FOREWORD
It
is said that there is among some primitive tribal people a fear unto loathing
of the camera and its issue - a sense that the lens is the eye of the devil,
the photographer evil's agent, that the negative goes directly into hell's
files, and that being photographed results in the loss of the subject's soul
or, certainly, its diminishment.
If there is validity to this
idea then the photographed subjects of Jack Mitchell's extraordinary Icons
& Idols haven't a shred of soul left for they have been, as the title
of the book suggests, framed, focused, and rendered - with full complicity
- over and over and over, though not often as accurately, as persuasively
as in Jack's portraits.
I put this to you with some authority,
I think, for I have known or know or have met most of the people herein pictured
and am constantly startled how much of the "soul" of each one has
been captured in these photographs, and by this I mean how much each of the
images is precisely the individual I know.
How can Jack Mitchell see with my
eye, how can he let me see, touch, even smell my experiences? Well, simply
enough, he is an amazing artist.
Some of the portraits are more evidently
"posed" than others, usually those of those whose reflected image
has been wisely calculated through the public years - Bernstein, Nevelson,
Sills, and Lansbury, for example - but they are dead on and accurate, and
are, I guess, the poses I have witnessed.

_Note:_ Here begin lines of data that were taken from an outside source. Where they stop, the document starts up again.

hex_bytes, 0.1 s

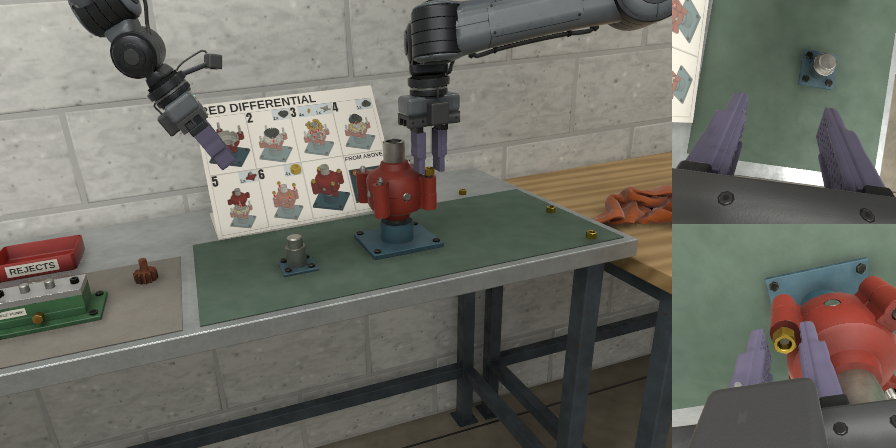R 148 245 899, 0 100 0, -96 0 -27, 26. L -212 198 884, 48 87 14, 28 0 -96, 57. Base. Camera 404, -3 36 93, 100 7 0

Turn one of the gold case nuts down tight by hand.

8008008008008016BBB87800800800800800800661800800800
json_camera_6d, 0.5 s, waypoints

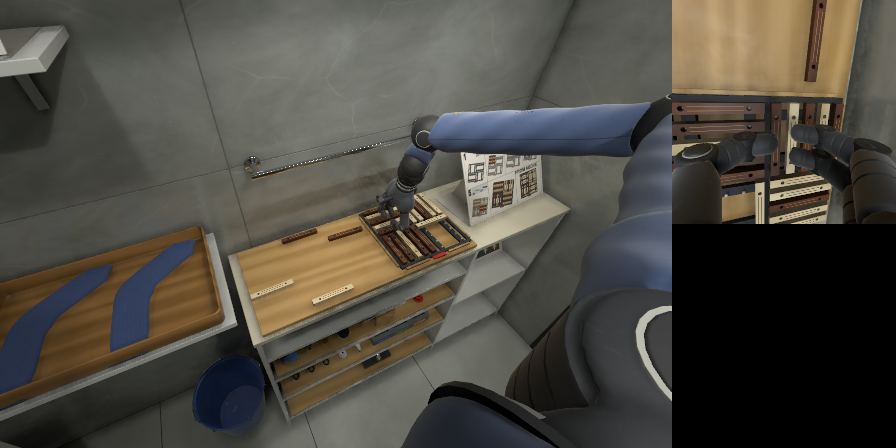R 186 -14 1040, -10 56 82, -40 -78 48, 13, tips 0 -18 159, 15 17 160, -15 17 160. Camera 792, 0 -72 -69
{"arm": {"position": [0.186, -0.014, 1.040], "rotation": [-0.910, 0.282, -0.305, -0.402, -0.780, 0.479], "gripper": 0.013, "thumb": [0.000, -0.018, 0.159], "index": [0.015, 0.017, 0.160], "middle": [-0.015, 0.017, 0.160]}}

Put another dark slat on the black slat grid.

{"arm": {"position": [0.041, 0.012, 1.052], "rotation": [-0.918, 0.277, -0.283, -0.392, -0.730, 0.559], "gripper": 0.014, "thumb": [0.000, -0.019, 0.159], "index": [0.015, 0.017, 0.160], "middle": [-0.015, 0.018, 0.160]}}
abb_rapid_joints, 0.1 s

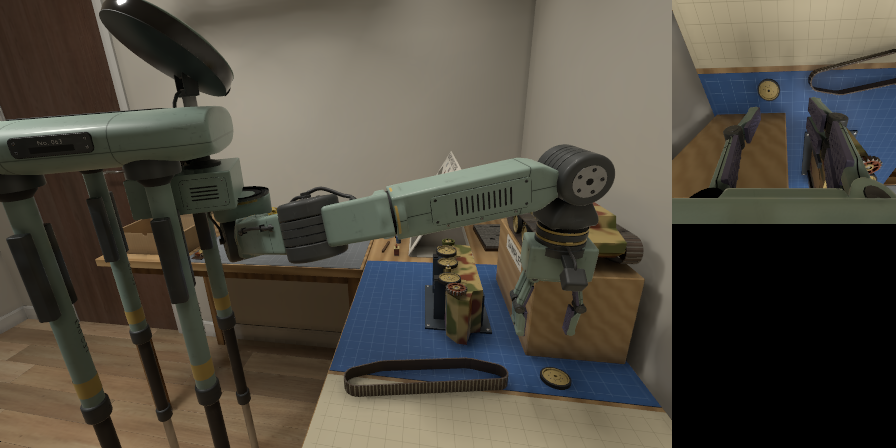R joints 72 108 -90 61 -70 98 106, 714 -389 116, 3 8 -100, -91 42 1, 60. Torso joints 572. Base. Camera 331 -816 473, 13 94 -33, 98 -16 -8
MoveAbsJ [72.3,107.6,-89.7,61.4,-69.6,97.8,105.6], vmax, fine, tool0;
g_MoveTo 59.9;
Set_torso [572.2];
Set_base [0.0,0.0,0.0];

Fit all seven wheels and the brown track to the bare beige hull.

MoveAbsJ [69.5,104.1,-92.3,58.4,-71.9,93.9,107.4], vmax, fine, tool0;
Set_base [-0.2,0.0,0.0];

Others of the portraits - my own
favorites - the "warts and all" photographs as I think of them:
Christopher Isherwood, Sam Barber, Virgil Thomson, Erich Leinsdorf, Rudy Nureyev
for example - while they are clearly not candid shots of the unaware, seem
to me to dig even deeper into the subjects, to capture even more of their
essence; perhaps the pose and the person are still unconsciously wedded.
Jack Mitchell is perhaps most famous
for his photographs of dancers, and I have never seen a portrait of a dancer
which captures the power, the grace, the ethereal density of those who perform
that wondrous art more persuasively than the composition of Louis Falco.
This book is a sampling of thirty-five
years of Jack Mitchell's photography. There are very few photographic artists
who have so accurately and humanely witnessed.
Edward
Albee
New
York City
December,
1997
The above is the Foreword for the book Icons & Idols: A Photographer's Chronicle
of the Arts 1960 - 1995. It is reprinted by permission of the author.